Performance: use multiple dask 'processes' per compute node. #159

Closed dharhas closed 4 years ago

dharhas commented 4 years ago

It looks like the dashboard performance is being impacted by us running 1 dask worker (or process) and 24 threads per compute node. This is probably because a lot of the computations are being blocked by the GIL.

Unfortunately fixing this looks like it might be a bit involved when combined with the fact that we are required to run the Dask Scheduler and Workers with specific port ranges on lsst-dev.

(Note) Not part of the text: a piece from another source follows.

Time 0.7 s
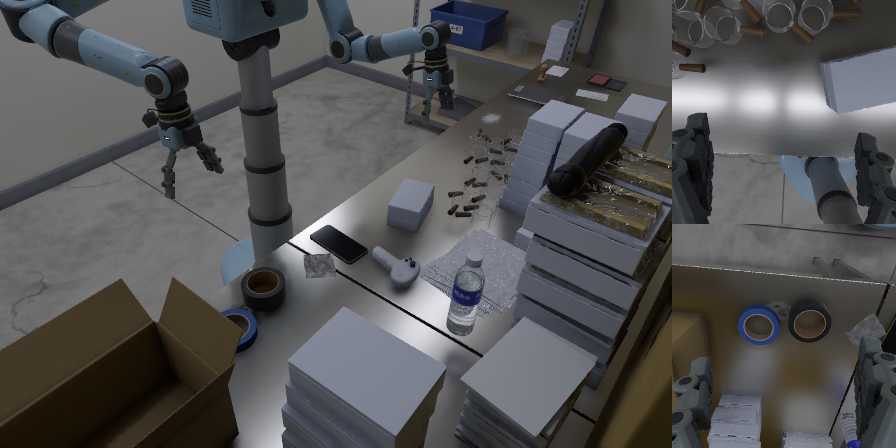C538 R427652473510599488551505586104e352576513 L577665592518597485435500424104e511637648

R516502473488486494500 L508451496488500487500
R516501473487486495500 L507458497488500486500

The combination of multiple process per compute node and specific port ranges is currently not supported by dask-jobqueue.

Relevant issues:

https://github.com/dask/distributed/issues/899 https://github.com/dask/distributed/issues/2471

timothydmorton commented 4 years ago

We are also limited by the slurm configuration at the lsst cluster, which doesn't allow multiple process per node anyway.

However, we have been promised that we can have an early crack at the HTCondor cluster that they are working on setting up. I haven't heard anything about that recently, but pinged again about it today.

dharhas commented 4 years ago

I was able to get multiple processes per node working, and see the dask cluster but dask was having issues with tasks dying. There is one other thing I need to try with regaurds to explicitly setting the dask Nanny port. If that works, I'll post my slurm code here.

dharhas commented 4 years ago

Workaround that does not use dask-jobqueue:

dask-scheduler --port 29000 --dashboard-address :20500

and then use a startcluster.sh scripts

#!/usr/bin/env bash
#SBATCH -J dask-worker
#SBATCH -p normal
#SBATCH --nodes=2
#SBATCH --ntasks=12
#SBATCH --cpus-per-task=4
#SBATCH --mem=120G
#SBATCH -t 00:30:00
for i in {29001..29012}; do
    srun --exclusive -N 1 -n 1 /software/lsstsw/stack_20200220/python/miniconda3-4.7.12/envs/lsst-scipipe/bin/python -m distributed.cli.dask_worker tcp://141.142.237.49:29000 --nthreads 4 --nprocs 1 --memory-limit 20GB --name ${SLURM_JOB_ID}${i} --no-nanny --death-timeout 60 --worker-port ${i} >& slurm-${SLURM_JOB_ID}-task-${i}.out &
done
wait

and then

sbatch startcluster.sh

and then connect the client

from dask.distributed import Client
client = Client('127.0.0.1:29000') 
from lsst_dashboard.gui import dashboard
dashboard.render().show(port=20000)
dharhas commented 4 years ago

This is fixed in https://github.com/dask/distributed/pull/3704, should be available in the next release of distributed.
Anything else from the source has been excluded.